I do have greylisting and stuff in to reject as much mail before spamd runs, so there's probably not much more I could do on that side without learning to program Exim conf.
The same principle applies there, especially if you have big cgi programs or mod_perl, mod_python, mod_php (etc.) modules that use a lot of resources. You are probably running in pre-forking mode so those programs quickly stop sharing memory in the child processes (perl is particularly bad about this since variable reference counts are always being updated). Even if you handle normal load, you might have a problem when a search engine indexer walks your links and fires off more copies than usual. You can get an idea of how much of a problem you have here by looking at the RES size of the httpd processes in top. If they are big and fairly variable, you have some pages/modules/programs that consume a lot of memory. You can limit the number of concurrent processes, and in some cases it might help to reduce their life (MaxRequestsPerChild).
I'll keep this in mind if the current fix doesn't hold up (no ballooning, higher starting memory for the VM) which it appears to so far.
Oh, one other thing... Do the web programs using mysql for anything? I've seen mysql do some really dumb things on a 3-table join, like make a temporary table containing all the join possibilities, sort it, then return the small number of rows you asked for with a LIMIT. Maybe it is better these days but that used to happen even when there were indexes on the fields involved and if any of the tables were big it would take a huge amount of disk activity.

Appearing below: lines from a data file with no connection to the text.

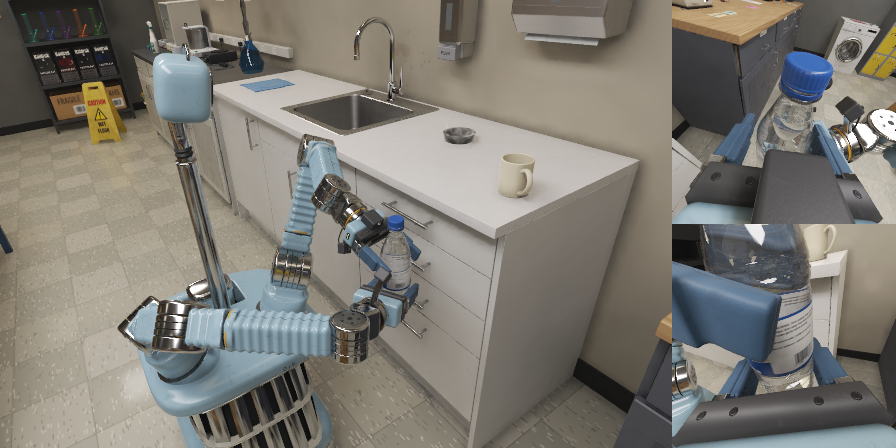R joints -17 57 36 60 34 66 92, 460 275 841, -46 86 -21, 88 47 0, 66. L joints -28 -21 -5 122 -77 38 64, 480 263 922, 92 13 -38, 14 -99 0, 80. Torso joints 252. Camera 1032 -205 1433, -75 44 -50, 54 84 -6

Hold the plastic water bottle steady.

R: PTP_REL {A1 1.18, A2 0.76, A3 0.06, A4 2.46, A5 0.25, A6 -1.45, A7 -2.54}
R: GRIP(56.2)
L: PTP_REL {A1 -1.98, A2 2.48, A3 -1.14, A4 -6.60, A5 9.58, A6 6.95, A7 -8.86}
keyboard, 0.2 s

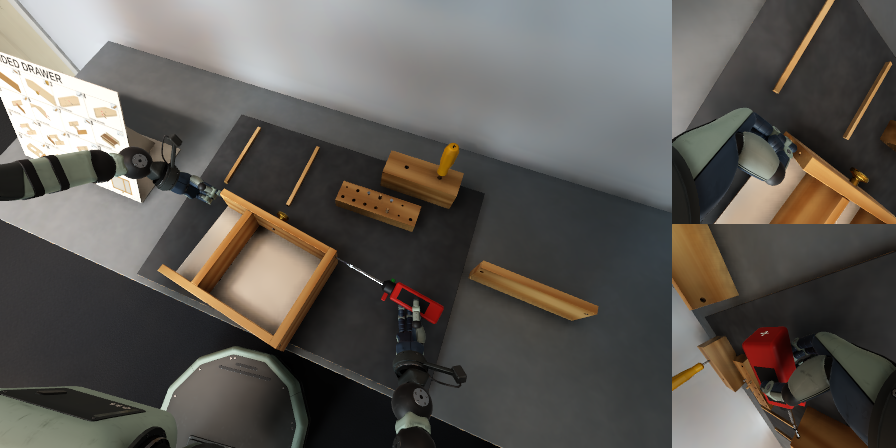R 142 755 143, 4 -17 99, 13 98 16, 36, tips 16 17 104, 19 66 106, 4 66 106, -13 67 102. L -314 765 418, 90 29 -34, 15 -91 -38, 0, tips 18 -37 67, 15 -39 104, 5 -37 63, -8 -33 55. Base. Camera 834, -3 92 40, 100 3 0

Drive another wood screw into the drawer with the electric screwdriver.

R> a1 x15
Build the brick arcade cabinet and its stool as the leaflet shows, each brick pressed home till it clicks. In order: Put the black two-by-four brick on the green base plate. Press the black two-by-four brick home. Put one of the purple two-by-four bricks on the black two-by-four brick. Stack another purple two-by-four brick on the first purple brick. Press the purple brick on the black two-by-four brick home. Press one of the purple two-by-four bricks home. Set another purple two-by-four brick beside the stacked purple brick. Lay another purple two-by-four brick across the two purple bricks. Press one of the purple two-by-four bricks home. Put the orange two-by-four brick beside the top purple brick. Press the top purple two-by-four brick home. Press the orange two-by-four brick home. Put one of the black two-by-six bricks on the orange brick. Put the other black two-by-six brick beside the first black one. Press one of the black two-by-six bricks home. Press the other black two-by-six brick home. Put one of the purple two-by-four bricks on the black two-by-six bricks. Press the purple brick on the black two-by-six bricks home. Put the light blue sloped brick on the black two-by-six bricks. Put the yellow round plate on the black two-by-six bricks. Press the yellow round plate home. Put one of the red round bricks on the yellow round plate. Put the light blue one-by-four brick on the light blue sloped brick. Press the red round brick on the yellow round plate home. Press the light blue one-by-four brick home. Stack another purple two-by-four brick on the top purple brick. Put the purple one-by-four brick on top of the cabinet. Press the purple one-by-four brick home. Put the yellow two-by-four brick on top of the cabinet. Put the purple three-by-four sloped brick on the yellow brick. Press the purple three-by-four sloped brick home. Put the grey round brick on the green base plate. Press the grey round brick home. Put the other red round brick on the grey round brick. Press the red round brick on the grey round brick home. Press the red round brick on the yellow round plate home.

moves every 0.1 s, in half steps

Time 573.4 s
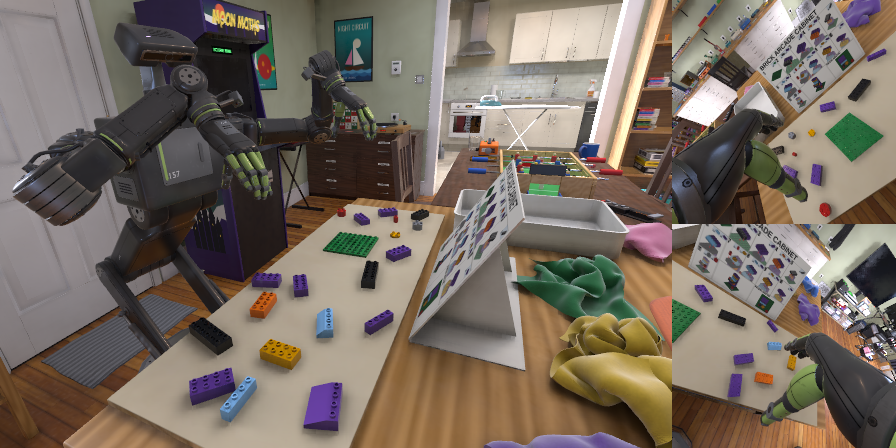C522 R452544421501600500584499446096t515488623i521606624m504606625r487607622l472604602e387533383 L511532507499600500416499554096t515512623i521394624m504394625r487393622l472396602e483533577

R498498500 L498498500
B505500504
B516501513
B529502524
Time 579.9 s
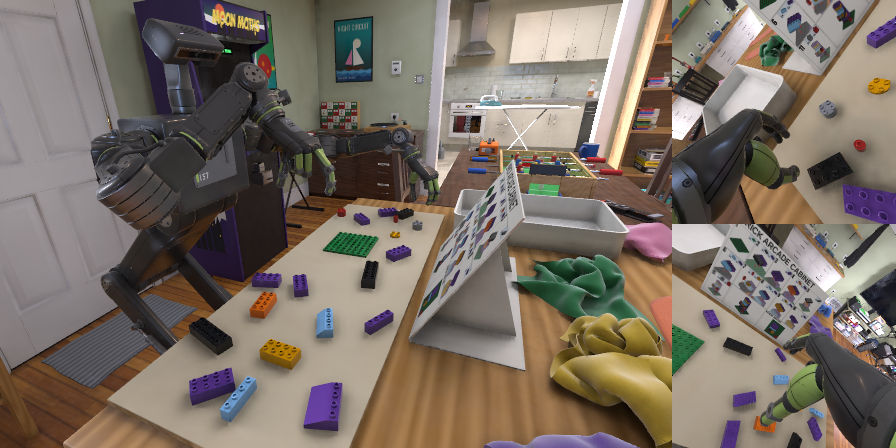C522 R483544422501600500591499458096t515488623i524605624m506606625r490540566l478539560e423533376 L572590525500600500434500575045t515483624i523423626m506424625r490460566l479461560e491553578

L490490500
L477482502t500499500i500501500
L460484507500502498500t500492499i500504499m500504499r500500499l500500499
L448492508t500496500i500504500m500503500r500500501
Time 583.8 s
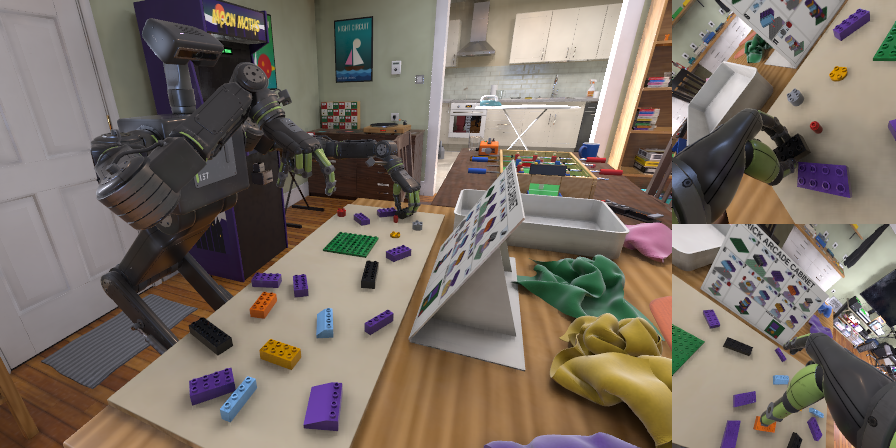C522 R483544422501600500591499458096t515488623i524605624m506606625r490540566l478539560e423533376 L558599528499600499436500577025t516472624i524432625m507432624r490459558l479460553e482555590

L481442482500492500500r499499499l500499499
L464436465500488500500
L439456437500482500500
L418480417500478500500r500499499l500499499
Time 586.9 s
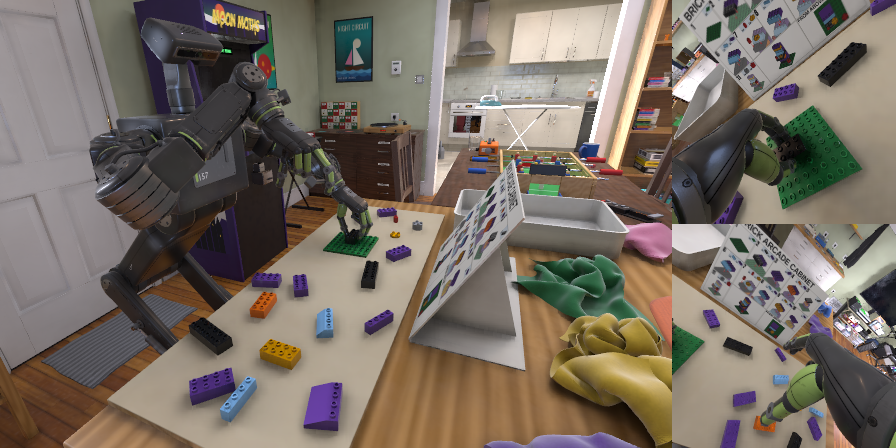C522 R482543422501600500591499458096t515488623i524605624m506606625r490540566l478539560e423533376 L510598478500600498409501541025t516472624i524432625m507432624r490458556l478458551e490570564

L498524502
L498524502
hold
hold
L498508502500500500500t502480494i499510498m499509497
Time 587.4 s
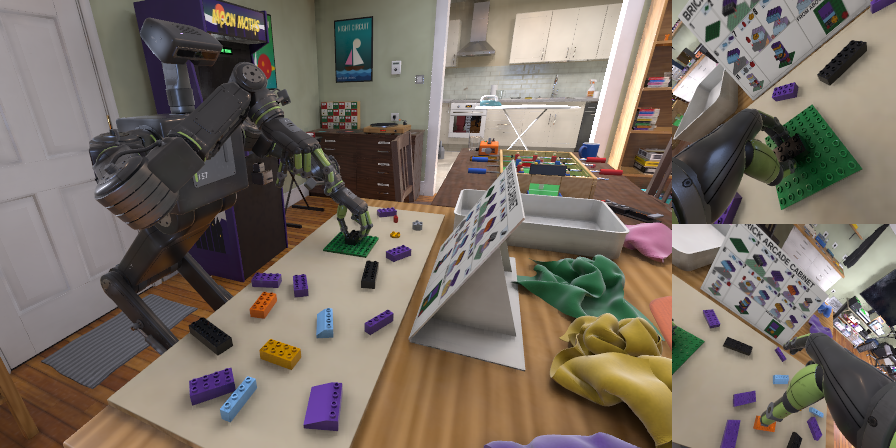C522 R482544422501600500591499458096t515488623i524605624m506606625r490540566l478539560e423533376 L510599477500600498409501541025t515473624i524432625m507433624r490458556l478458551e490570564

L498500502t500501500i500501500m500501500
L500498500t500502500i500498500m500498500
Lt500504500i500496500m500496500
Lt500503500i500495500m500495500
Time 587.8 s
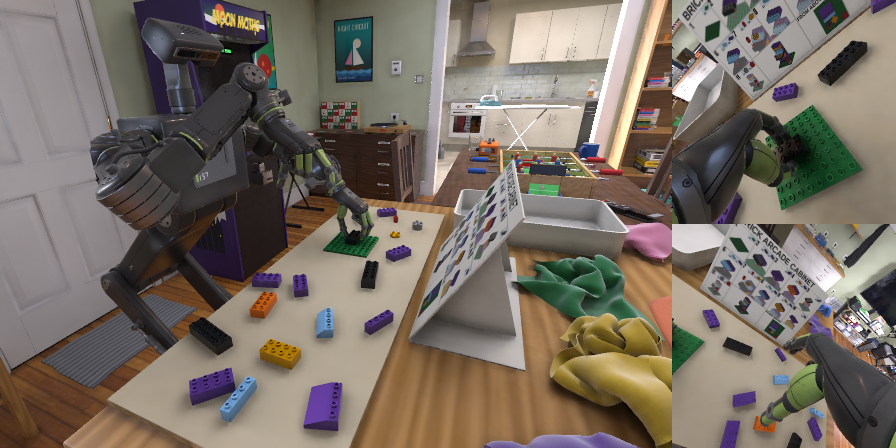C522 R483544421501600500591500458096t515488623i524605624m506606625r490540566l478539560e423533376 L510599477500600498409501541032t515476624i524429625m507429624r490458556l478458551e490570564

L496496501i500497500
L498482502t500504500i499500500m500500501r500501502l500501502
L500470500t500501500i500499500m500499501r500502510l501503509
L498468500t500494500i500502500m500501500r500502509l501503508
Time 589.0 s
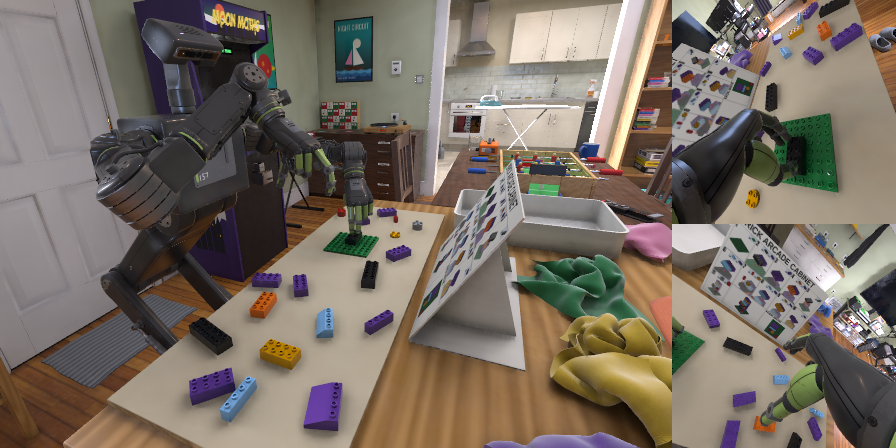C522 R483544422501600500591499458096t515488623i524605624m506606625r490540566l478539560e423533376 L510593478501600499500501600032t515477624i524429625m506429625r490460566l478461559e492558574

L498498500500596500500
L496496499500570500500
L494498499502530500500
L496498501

Most of the apps run off mysql, the likely culprit could be the Wordpress corporate blog they have since that probably invites all kind of spambots and what not. Definitely not our customized apps since we basically have an audit trail of every single command issued to the system and so although I don't have the relevant httpd logs due to the logrotate error, I'm certain no cron jobs and nobody was accessing it at those times.